Partarrieu has a love affair with the female form, which he joyfully handles with refinement and elegance. Although he undoubtedly portrays the female as an object of desire, he treats his subjects as equal parts sexuality and spirituality -often risqué, but always with respect.
He is a painter of love, and unashamedly the idea of liberal love, love without bounds.
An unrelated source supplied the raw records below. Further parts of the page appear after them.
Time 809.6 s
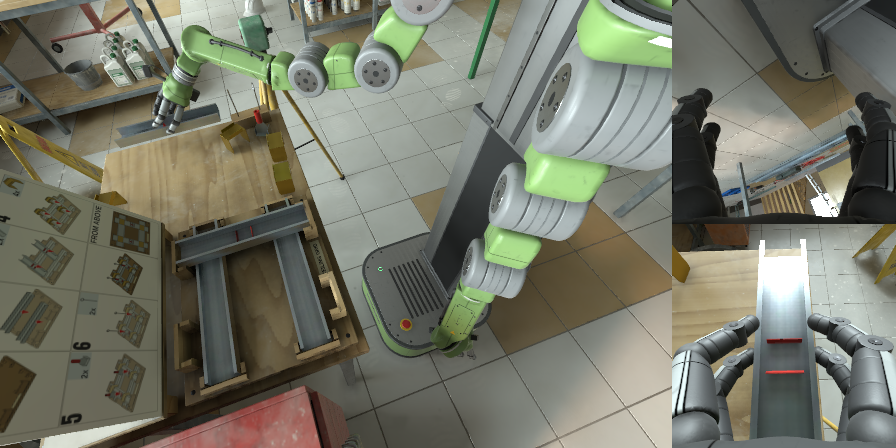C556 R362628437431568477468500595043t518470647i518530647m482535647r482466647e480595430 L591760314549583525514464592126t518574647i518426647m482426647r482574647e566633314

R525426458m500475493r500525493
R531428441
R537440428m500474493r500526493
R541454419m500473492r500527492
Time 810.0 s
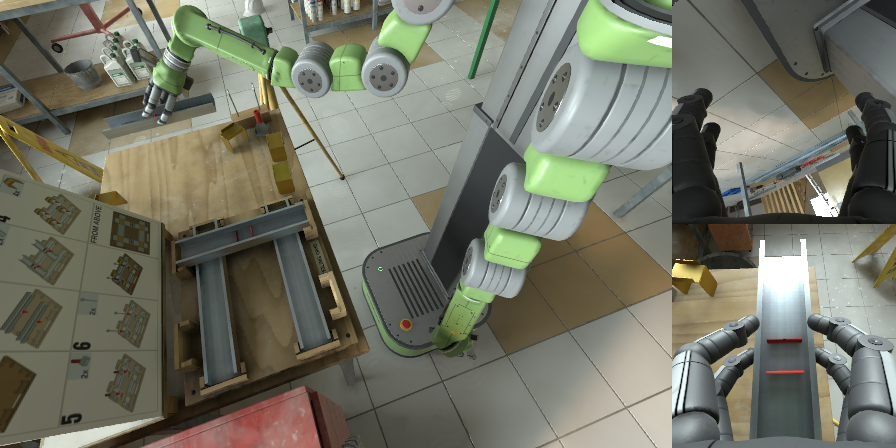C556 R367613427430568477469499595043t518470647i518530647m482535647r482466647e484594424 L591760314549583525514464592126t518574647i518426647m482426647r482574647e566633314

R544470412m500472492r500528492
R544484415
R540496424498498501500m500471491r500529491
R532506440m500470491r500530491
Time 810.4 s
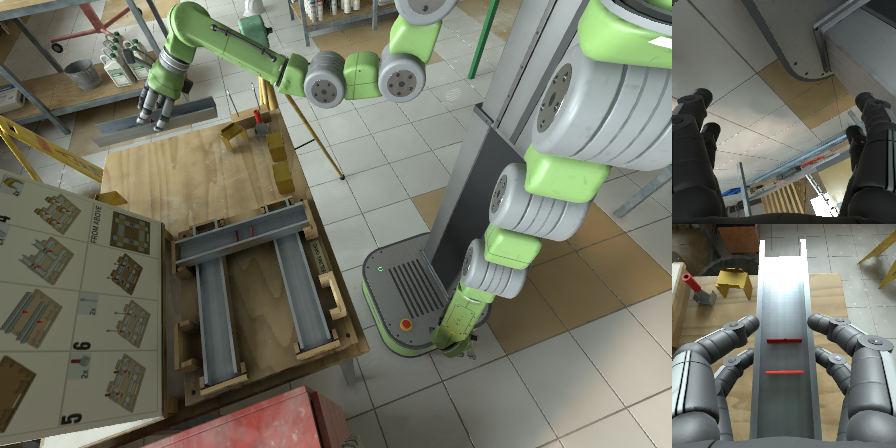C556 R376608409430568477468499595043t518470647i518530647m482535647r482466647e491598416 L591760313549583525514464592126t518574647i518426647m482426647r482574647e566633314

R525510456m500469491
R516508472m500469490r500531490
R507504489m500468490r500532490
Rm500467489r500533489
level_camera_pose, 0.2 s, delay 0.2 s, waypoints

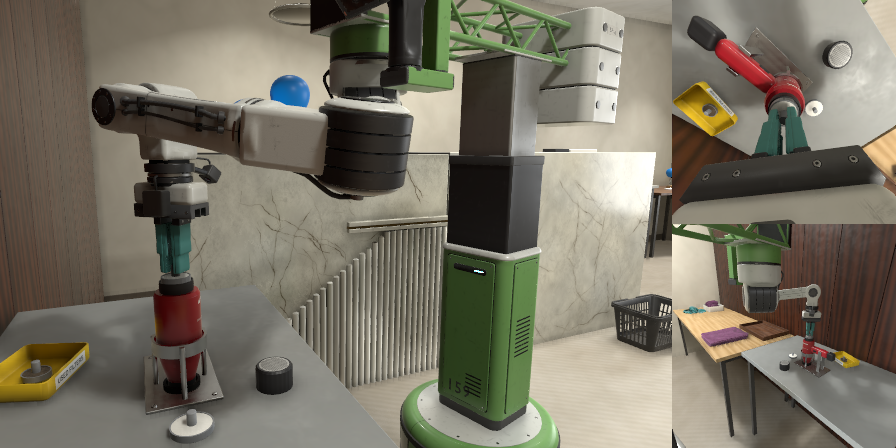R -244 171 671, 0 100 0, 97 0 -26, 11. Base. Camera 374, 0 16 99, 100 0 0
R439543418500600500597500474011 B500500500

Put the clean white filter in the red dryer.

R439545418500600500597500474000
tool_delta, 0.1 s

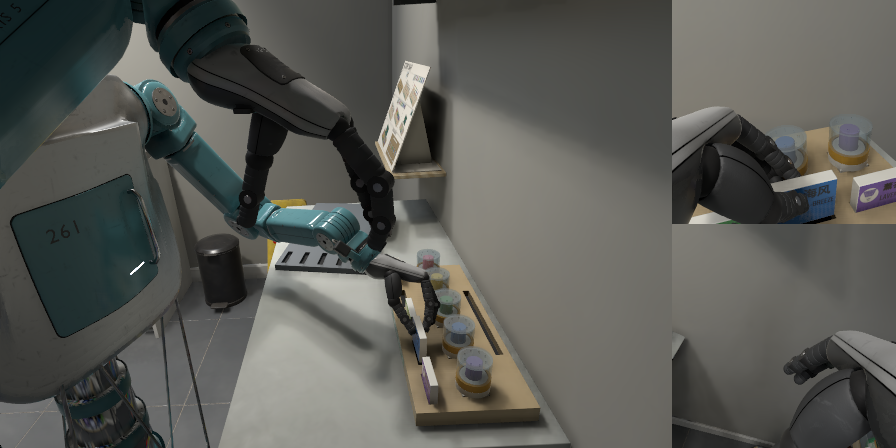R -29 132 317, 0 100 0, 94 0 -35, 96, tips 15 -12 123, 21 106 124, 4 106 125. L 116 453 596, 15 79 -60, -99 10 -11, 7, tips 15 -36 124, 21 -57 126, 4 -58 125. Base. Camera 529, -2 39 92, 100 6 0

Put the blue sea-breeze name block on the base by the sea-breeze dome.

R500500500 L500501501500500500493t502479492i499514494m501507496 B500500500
The brushstrokes that lovingly create his female forms in paint are like the hands that lovingly caress their beautiful bodies.
We are able to forgive the men for their shallow behaviour, their lewd and questionable morality, but not for the cheap titillation of seeing the courtesans defiled and debauched, only for Partarrieu’s sublime allegories of love.
His ultimate goal seems to emphasise the deep emotional expressions of the figures as they travel from their canvas onto his, studying them in their surroundings to connect with them, familiarising himself with revealing people of his own extreme sensitivity. The acute observations of his trained eye, however, are never over-emphasised, and his work is an honour to the great power of suggestion - he still prefers to excite the imagination than reveal all there is to be seen.
His art is alive with intelligence, irony and kindness, and breathes an air of sensuality and cheerfulness. The fluidity of his stroke allows him to push his analysis of the figure even further, and he seems to take great delight and fulfillment from his own artistic ability.
This is his language; it is good to enjoy the result, but for Partarrieu it is better still to enjoy the process.